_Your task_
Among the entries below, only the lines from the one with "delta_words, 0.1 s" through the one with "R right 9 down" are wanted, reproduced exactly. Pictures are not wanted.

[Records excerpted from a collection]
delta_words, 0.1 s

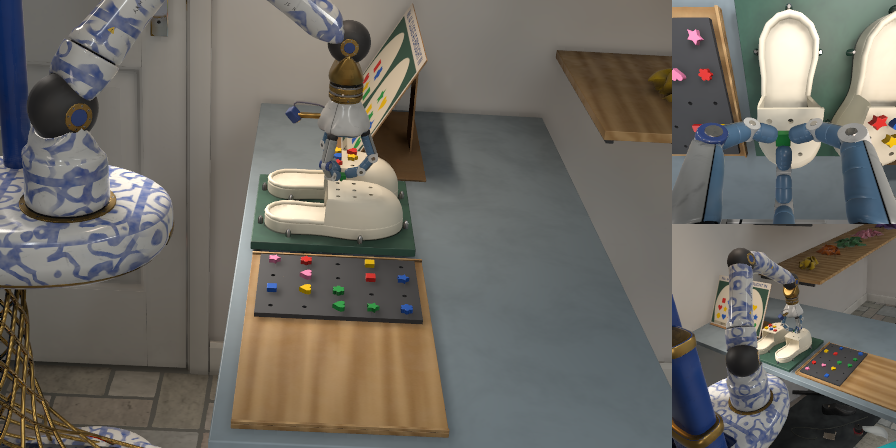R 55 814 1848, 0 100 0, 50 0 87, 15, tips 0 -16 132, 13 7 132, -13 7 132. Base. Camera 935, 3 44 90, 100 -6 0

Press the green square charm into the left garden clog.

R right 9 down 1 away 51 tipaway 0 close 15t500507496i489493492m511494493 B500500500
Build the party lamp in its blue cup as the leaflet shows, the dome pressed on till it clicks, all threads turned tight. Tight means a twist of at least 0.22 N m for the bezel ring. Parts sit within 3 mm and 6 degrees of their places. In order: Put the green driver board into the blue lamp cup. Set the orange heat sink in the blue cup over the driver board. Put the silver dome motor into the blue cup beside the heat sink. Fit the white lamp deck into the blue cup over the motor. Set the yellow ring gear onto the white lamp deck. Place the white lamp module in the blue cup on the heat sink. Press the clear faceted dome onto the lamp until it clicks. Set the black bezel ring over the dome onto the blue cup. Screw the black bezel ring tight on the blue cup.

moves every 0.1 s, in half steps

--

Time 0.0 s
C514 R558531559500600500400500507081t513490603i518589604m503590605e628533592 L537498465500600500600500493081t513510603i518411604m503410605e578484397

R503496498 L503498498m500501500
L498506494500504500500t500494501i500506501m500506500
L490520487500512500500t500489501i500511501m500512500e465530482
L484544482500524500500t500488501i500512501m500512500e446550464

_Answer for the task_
delta_words, 0.1 s

R 55 814 1848, 0 100 0, 50 0 87, 15, tips 0 -16 132, 13 7 132, -13 7 132. Base. Camera 935, 3 44 90, 100 -6 0

Press the green square charm into the left garden clog.

R right 9 down 1 away 51 tipaway 0 close 15t500507496i489493492m511494493 B500500500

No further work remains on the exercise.